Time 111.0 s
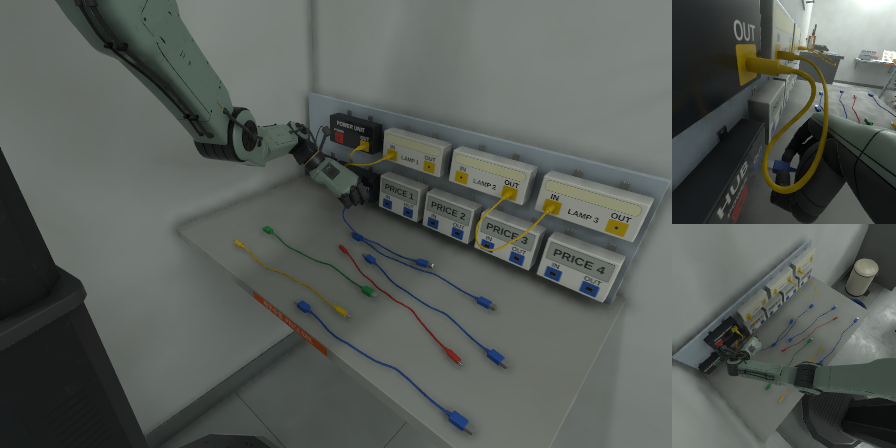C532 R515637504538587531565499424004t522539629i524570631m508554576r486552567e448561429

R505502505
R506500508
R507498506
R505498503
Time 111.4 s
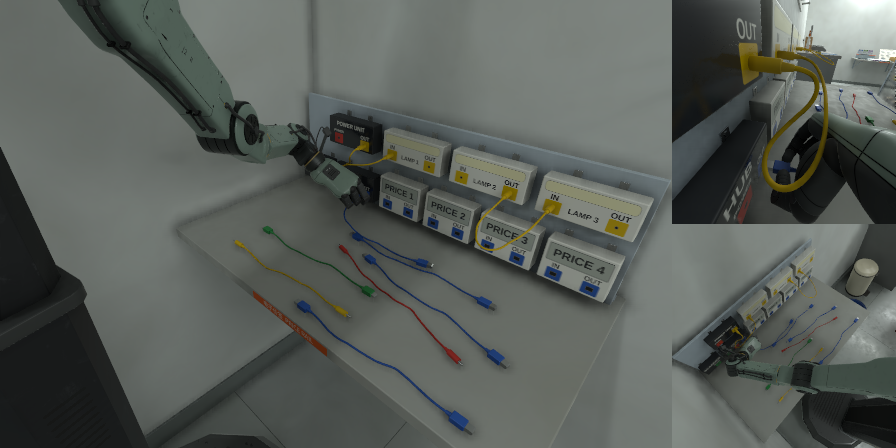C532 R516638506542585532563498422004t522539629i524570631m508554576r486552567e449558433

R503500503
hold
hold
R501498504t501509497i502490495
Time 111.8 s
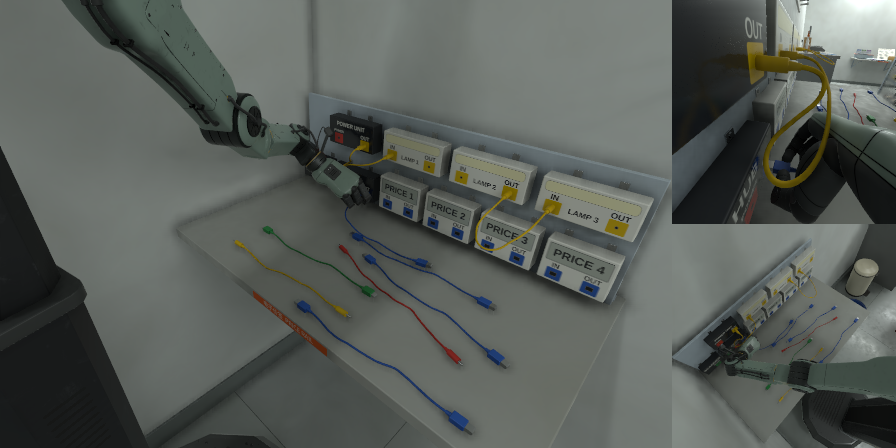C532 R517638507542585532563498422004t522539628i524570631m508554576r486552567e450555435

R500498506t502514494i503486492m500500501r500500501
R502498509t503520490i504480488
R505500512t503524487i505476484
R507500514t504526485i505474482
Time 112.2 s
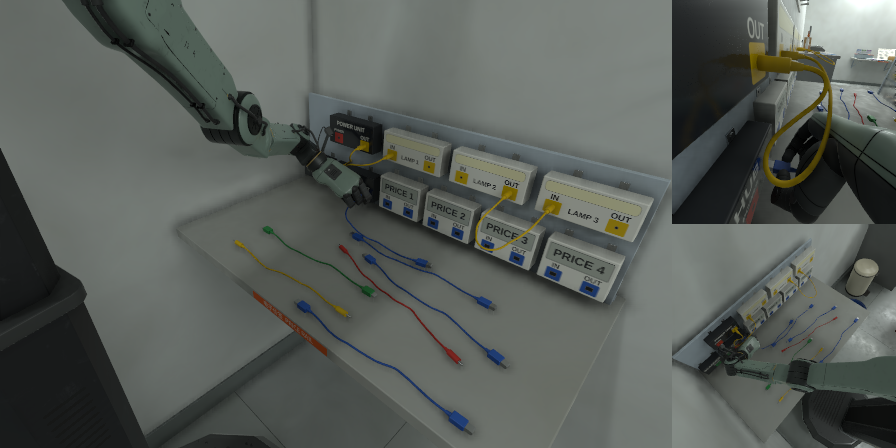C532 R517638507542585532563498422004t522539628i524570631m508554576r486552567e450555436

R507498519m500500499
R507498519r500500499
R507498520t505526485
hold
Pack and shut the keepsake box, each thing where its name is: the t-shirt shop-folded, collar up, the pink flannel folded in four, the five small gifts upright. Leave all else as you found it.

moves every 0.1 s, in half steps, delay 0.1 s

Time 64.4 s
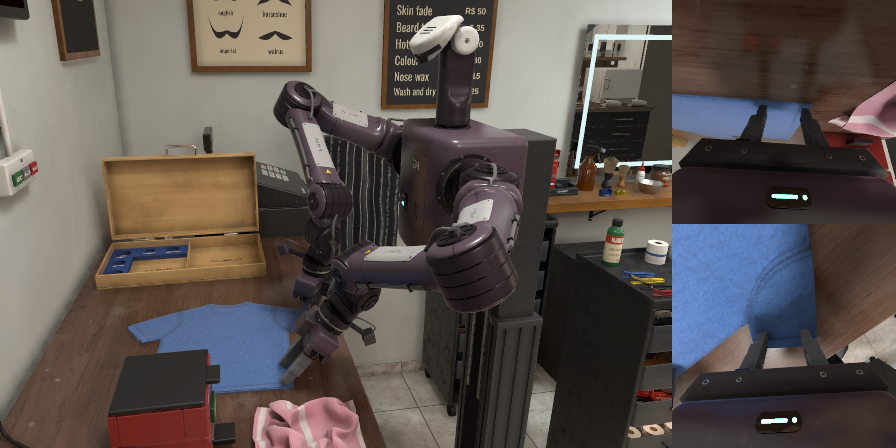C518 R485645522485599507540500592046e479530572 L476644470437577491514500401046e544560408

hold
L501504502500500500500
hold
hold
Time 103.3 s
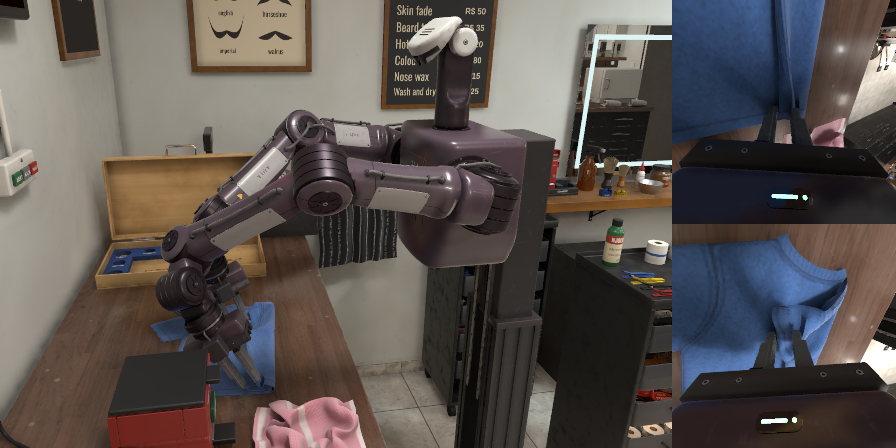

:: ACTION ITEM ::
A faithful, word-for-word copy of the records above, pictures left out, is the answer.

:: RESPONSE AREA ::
Time 111.0 s
C532 R515637504538587531565499424004t522539629i524570631m508554576r486552567e448561429

R505502505
R506500508
R507498506
R505498503
Time 111.4 s
C532 R516638506542585532563498422004t522539629i524570631m508554576r486552567e449558433

R503500503
hold
hold
R501498504t501509497i502490495
Time 111.8 s
C532 R517638507542585532563498422004t522539628i524570631m508554576r486552567e450555435

R500498506t502514494i503486492m500500501r500500501
R502498509t503520490i504480488
R505500512t503524487i505476484
R507500514t504526485i505474482
Time 112.2 s
C532 R517638507542585532563498422004t522539628i524570631m508554576r486552567e450555436

R507498519m500500499
R507498519r500500499
R507498520t505526485
hold
Pack and shut the keepsake box, each thing where its name is: the t-shirt shop-folded, collar up, the pink flannel folded in four, the five small gifts upright. Leave all else as you found it.

moves every 0.1 s, in half steps, delay 0.1 s

Time 64.4 s
C518 R485645522485599507540500592046e479530572 L476644470437577491514500401046e544560408

hold
L501504502500500500500
hold
hold
Time 103.3 s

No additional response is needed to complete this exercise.